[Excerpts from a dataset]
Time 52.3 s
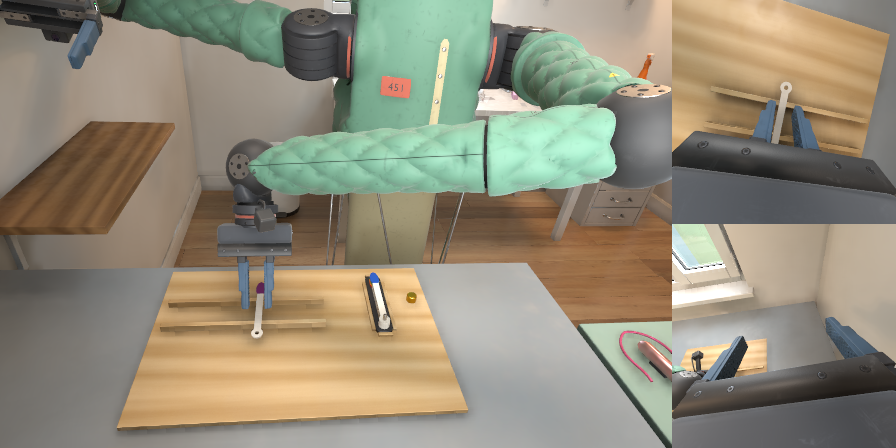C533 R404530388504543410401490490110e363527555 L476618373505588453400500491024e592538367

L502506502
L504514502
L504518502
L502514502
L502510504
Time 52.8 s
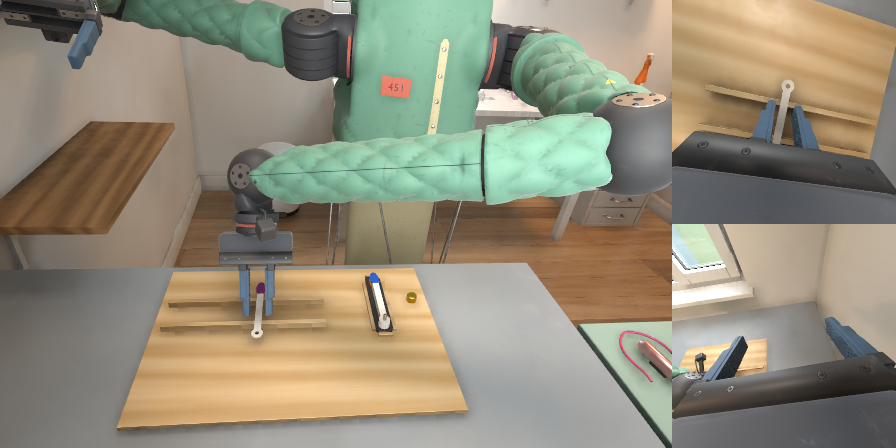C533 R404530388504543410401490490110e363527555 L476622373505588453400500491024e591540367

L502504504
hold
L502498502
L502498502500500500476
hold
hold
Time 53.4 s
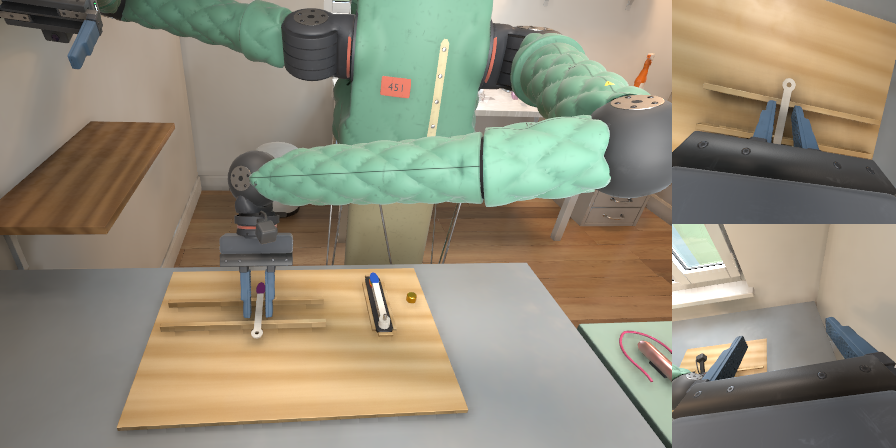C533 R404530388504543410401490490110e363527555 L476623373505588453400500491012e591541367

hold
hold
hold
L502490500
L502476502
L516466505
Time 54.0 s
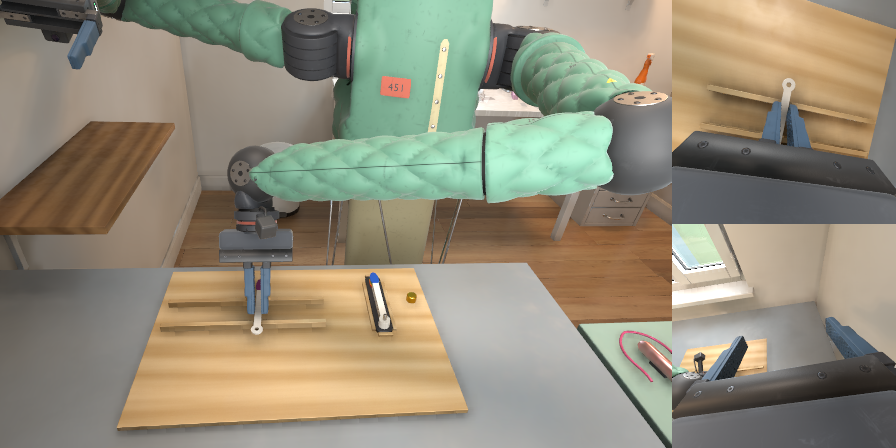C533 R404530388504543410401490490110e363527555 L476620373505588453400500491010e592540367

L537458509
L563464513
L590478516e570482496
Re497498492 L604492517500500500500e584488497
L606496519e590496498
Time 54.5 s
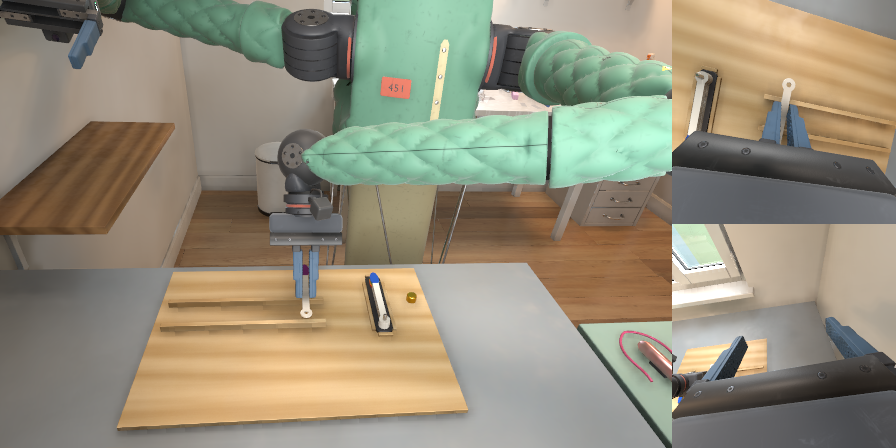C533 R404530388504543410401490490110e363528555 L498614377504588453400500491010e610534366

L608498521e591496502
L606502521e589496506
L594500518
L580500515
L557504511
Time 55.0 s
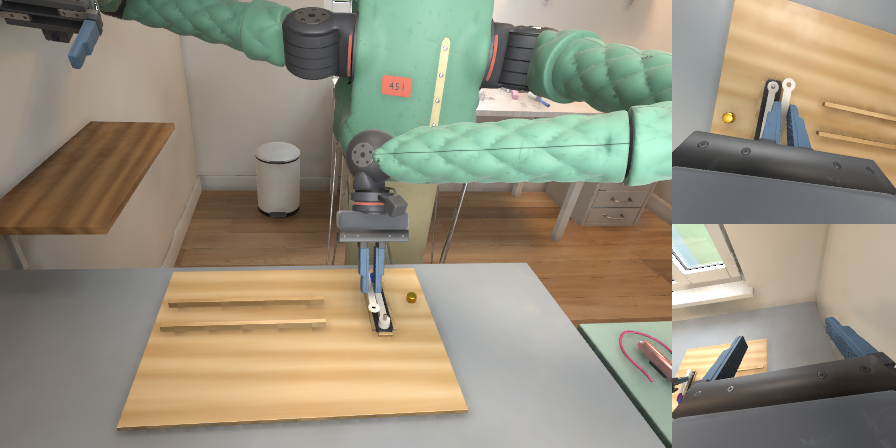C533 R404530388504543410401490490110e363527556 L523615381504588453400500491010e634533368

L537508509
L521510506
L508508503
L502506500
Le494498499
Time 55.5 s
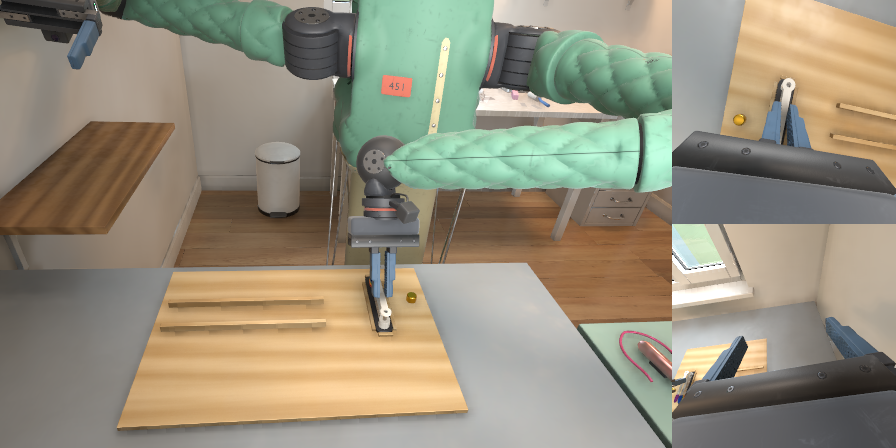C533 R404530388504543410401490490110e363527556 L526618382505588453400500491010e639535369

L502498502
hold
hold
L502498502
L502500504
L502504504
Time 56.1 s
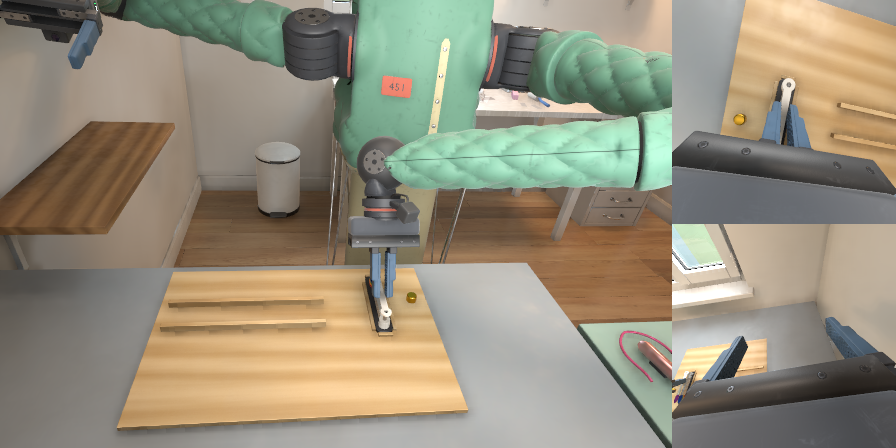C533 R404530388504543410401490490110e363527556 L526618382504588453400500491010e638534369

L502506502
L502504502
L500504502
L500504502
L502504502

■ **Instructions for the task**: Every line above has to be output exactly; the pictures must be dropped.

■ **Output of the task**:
Time 52.3 s
C533 R404530388504543410401490490110e363527555 L476618373505588453400500491024e592538367

L502506502
L504514502
L504518502
L502514502
L502510504
Time 52.8 s
C533 R404530388504543410401490490110e363527555 L476622373505588453400500491024e591540367

L502504504
hold
L502498502
L502498502500500500476
hold
hold
Time 53.4 s
C533 R404530388504543410401490490110e363527555 L476623373505588453400500491012e591541367

hold
hold
hold
L502490500
L502476502
L516466505
Time 54.0 s
C533 R404530388504543410401490490110e363527555 L476620373505588453400500491010e592540367

L537458509
L563464513
L590478516e570482496
Re497498492 L604492517500500500500e584488497
L606496519e590496498
Time 54.5 s
C533 R404530388504543410401490490110e363528555 L498614377504588453400500491010e610534366

L608498521e591496502
L606502521e589496506
L594500518
L580500515
L557504511
Time 55.0 s
C533 R404530388504543410401490490110e363527556 L523615381504588453400500491010e634533368

L537508509
L521510506
L508508503
L502506500
Le494498499
Time 55.5 s
C533 R404530388504543410401490490110e363527556 L526618382505588453400500491010e639535369

L502498502
hold
hold
L502498502
L502500504
L502504504
Time 56.1 s
C533 R404530388504543410401490490110e363527556 L526618382504588453400500491010e638534369

L502506502
L502504502
L500504502
L500504502
L502504502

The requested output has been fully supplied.